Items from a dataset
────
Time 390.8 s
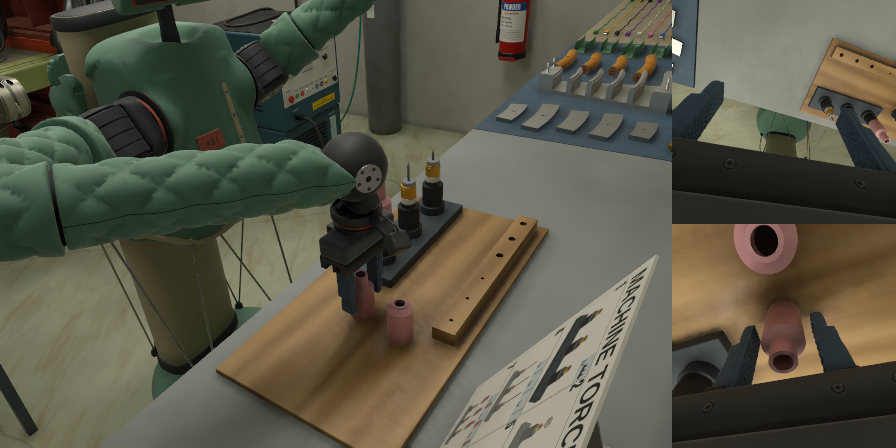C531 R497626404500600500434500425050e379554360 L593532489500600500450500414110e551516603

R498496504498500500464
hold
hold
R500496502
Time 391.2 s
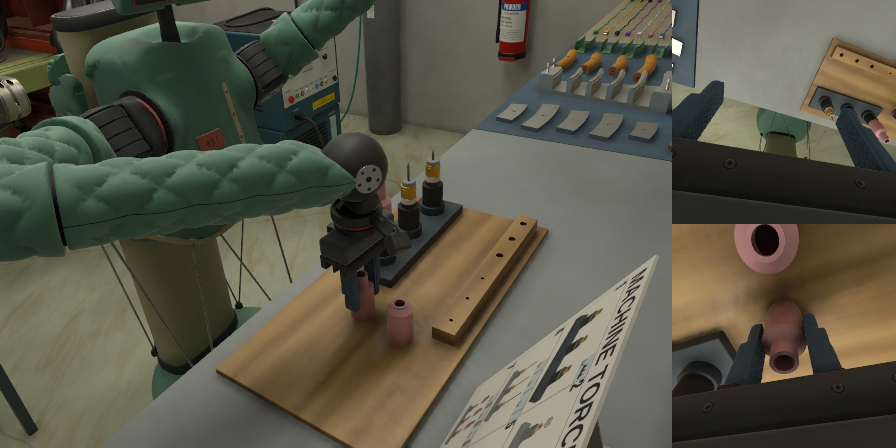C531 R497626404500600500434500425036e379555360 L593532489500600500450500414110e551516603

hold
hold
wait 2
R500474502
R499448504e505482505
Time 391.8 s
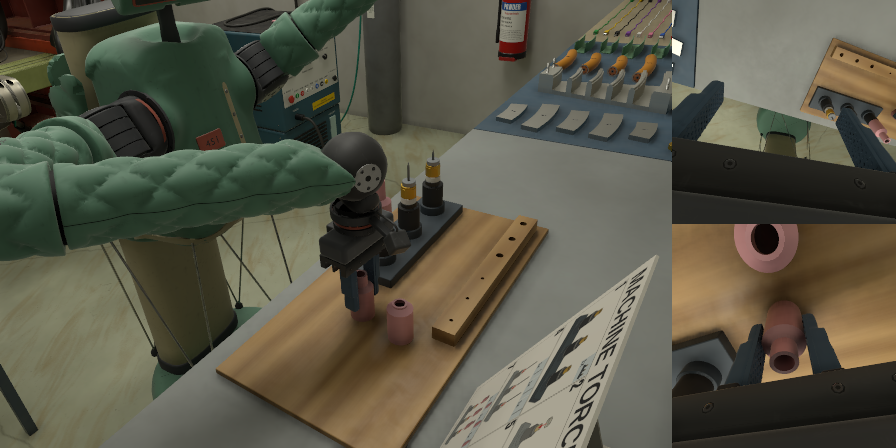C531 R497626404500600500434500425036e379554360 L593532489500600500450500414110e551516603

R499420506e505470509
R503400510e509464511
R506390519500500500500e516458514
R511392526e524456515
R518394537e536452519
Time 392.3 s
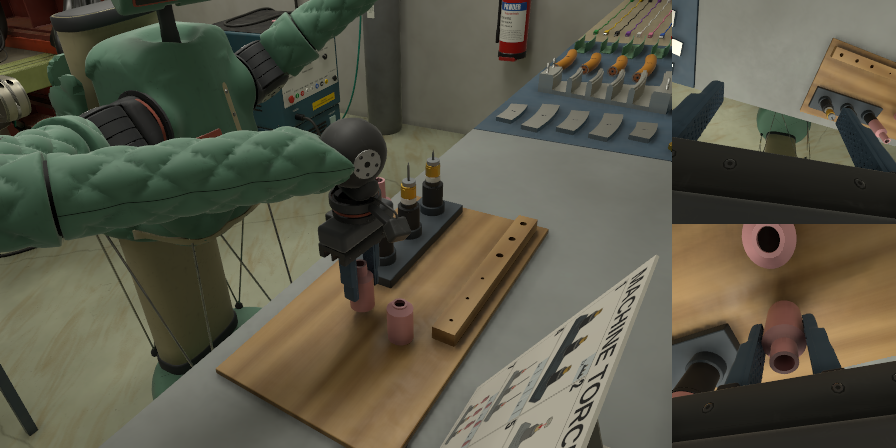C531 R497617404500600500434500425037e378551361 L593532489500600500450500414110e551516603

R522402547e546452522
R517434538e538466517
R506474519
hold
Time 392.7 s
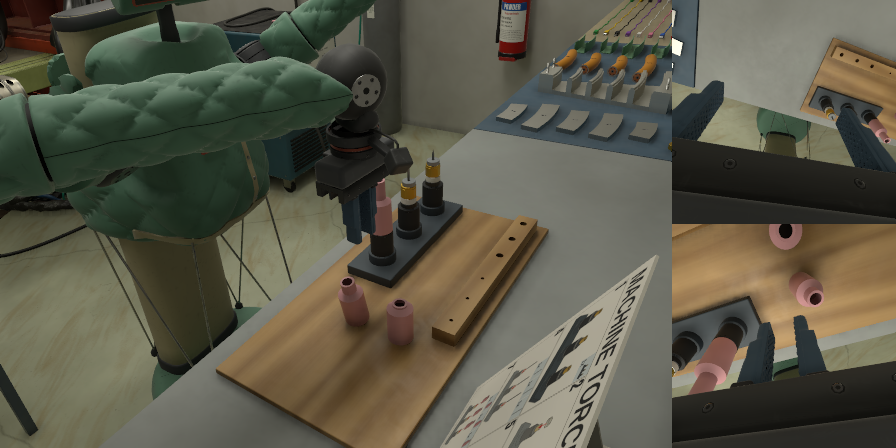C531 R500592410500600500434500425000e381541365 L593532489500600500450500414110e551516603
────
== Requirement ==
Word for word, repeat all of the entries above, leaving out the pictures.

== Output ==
Time 390.8 s
C531 R497626404500600500434500425050e379554360 L593532489500600500450500414110e551516603

R498496504498500500464
hold
hold
R500496502
Time 391.2 s
C531 R497626404500600500434500425036e379555360 L593532489500600500450500414110e551516603

hold
hold
wait 2
R500474502
R499448504e505482505
Time 391.8 s
C531 R497626404500600500434500425036e379554360 L593532489500600500450500414110e551516603

R499420506e505470509
R503400510e509464511
R506390519500500500500e516458514
R511392526e524456515
R518394537e536452519
Time 392.3 s
C531 R497617404500600500434500425037e378551361 L593532489500600500450500414110e551516603

R522402547e546452522
R517434538e538466517
R506474519
hold
Time 392.7 s
C531 R500592410500600500434500425000e381541365 L593532489500600500450500414110e551516603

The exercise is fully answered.